Award-winning biographer Deirdre Bair will give a free public lecture on "Encountering Jung" at 7:30 p.m. on Monday, March 22, in Muller Chapel.
Signed copies of Bair's recently published Jung: A Biography will be available for purchase.
Pioneering psychoanalyst Carl Gustav Jung touched many aspects of western culture. An early protégé of Sigmund Freud, Jung later abandoned Freud's theories to found his own system of analytical psychology. His ideas about dream interpretation, the integration of the psyche as the goal of personal development, and the common roots of all human mythologies achieved great acclaim and gave rise to now-familiar terms such as "animus," "introvert," "extravert," "collective unconscious," and "age of Aquarius."
Jung has also been the subject of much dispute and conjecture.

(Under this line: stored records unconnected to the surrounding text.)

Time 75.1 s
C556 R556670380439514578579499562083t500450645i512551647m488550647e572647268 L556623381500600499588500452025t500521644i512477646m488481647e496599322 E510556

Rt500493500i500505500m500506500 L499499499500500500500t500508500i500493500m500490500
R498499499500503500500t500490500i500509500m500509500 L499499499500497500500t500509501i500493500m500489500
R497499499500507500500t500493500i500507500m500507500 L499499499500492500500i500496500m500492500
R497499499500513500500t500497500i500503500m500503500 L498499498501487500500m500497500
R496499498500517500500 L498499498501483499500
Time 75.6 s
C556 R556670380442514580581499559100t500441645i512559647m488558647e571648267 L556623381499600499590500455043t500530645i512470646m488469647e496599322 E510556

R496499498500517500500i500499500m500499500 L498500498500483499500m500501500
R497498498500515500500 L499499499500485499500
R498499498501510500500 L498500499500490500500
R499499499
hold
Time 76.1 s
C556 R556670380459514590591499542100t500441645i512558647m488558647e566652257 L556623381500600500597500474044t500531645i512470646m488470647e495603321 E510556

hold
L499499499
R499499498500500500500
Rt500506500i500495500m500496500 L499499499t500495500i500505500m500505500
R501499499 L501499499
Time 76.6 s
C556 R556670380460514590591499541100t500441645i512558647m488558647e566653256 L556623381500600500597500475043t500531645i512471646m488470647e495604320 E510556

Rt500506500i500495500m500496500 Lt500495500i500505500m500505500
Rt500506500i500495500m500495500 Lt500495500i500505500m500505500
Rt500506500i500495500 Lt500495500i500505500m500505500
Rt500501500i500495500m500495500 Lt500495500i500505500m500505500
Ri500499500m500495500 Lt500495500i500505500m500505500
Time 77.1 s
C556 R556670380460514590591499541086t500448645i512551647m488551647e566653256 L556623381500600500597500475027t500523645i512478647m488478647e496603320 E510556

Was he a Nazi sympathizer and collaborator? Was he a misogynist who conducted polygamous relationships throughout his life? Bair's unprecedented access to private archives, interviews, and diaries has resulted in an authoritative and readable work that promises to be a source for future discussion about Jung and his impact on the way we think about ourselves and about the world.
A literary scholar, Bair received the National Book Award for her biography of Samuel Beckett and her biographies of Simone de Beauvoir and Anais Nin were both award finalists. She has held fellowships from the Guggenheim and Rockefeller foundations, and was the keynote speaker at the Millennium Conference sponsored by the Society for Analytic Psychology.
Bair's talk is being cosponsored by the Ithaca College Interfaith Council, Department of Philosophy and Religion, Department of Psychology, Office of the Chaplains, and the Jung Society of Ithaca.